Hobby Clubs Are the New Influencer Channel
Marketers are increasingly sponsoring interest-based offline communities, from Rummikub clubs and dad stroller groups to book clubs and cold plunge collectives, as a way to reach audiences in moments that digital advertising can't access. RummiKlubLA, founded just over a year ago, has already partnered with Astral Tequila and Tower 28, expanded to New York, London, and Miami, and sells branded game sets through Revolve. Brooklyn Stroll Club, a 2,000-member fatherhood community founded in late 2024, has landed deals with Todd Snyder, BabyBjörn, and Square.
The model differs from influencer campaigns in what it delivers. Sponsors get product testing in real environments, grassroots consumer research, and access to tight-knit audiences with high brand loyalty. Brand budgets in the space currently range from $10,000 to $100,000, according to Andrew Roth, co-founder of Offline, a platform that matches marketers with offline groups and measures returns through check-ins and attendees' social reach.

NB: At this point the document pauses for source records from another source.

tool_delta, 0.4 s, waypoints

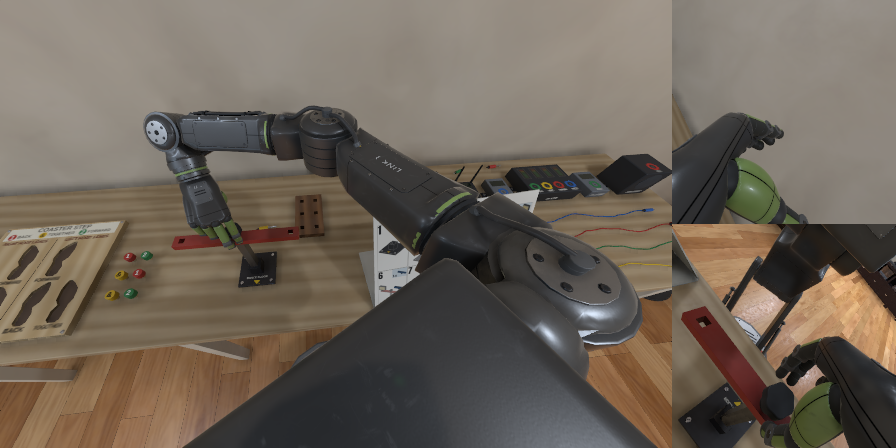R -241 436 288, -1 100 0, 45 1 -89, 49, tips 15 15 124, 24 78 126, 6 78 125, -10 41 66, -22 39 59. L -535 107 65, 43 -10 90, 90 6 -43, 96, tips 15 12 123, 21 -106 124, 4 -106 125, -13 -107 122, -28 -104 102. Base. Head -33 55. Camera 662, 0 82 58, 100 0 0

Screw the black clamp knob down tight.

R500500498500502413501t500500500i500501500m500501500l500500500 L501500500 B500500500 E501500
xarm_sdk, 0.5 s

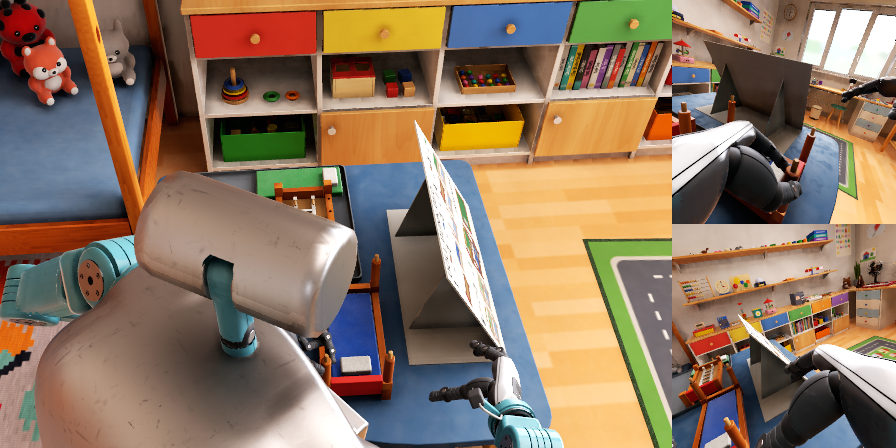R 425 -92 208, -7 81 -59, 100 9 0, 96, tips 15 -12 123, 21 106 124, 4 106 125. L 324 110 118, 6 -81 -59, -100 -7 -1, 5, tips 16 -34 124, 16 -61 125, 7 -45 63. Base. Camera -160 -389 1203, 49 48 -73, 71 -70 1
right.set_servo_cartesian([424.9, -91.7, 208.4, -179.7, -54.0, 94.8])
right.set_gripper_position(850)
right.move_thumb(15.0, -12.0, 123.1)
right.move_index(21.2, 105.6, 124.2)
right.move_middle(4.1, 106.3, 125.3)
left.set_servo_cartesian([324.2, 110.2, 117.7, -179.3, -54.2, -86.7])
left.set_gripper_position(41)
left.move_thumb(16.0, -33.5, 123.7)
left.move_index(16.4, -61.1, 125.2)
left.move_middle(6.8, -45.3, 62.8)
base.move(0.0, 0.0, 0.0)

Not everyone is convinced the trend has legs. Some observers argue that the most valuable communities are deliberately moving away from sponsorship and visibility, and that commercial saturation will eventually push people toward spaces that can't be monetized. Roth is betting the opposite, drawing a direct line to the $32 billion influencer marketing industry as the model offline community sponsorship is likely to follow.